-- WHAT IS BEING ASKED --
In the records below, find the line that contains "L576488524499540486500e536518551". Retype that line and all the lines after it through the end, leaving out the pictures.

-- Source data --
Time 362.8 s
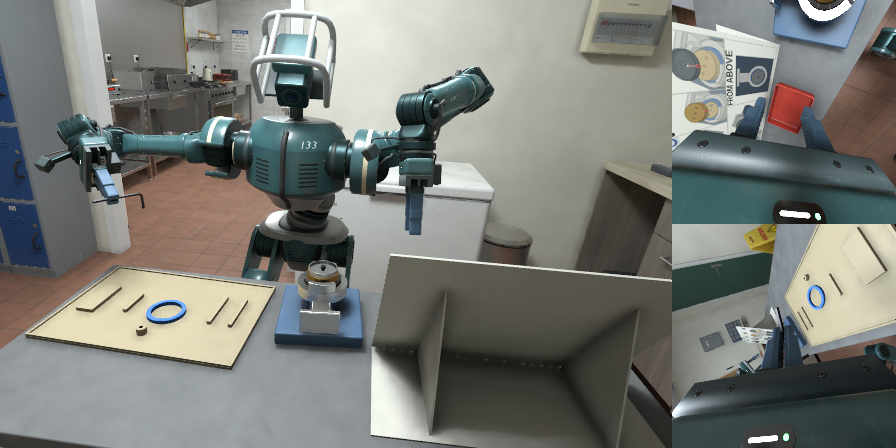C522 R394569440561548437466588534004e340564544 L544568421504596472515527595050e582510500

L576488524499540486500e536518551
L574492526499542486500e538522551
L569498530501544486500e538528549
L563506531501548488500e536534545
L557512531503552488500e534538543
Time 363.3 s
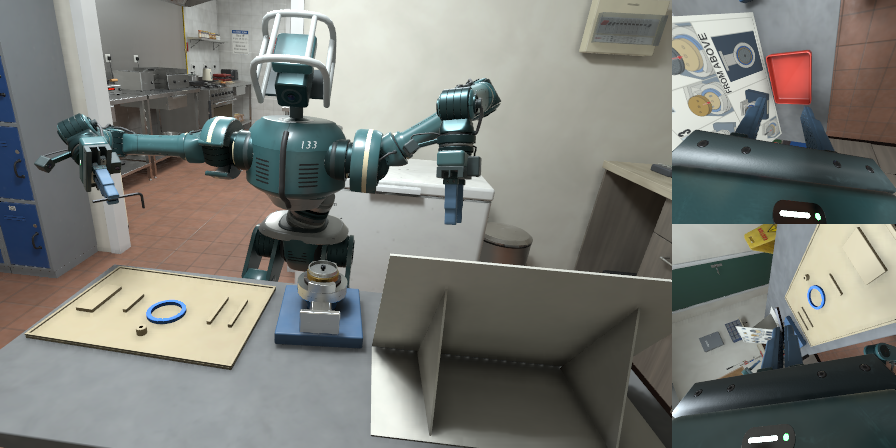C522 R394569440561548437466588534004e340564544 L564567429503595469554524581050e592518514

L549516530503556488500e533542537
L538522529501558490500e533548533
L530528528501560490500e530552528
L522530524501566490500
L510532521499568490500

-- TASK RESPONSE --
L576488524499540486500e536518551
L574492526499542486500e538522551
L569498530501544486500e538528549
L563506531501548488500e536534545
L557512531503552488500e534538543
Time 363.3 s
C522 R394569440561548437466588534004e340564544 L564567429503595469554524581050e592518514

L549516530503556488500e533542537
L538522529501558490500e533548533
L530528528501560490500e530552528
L522530524501566490500
L510532521499568490500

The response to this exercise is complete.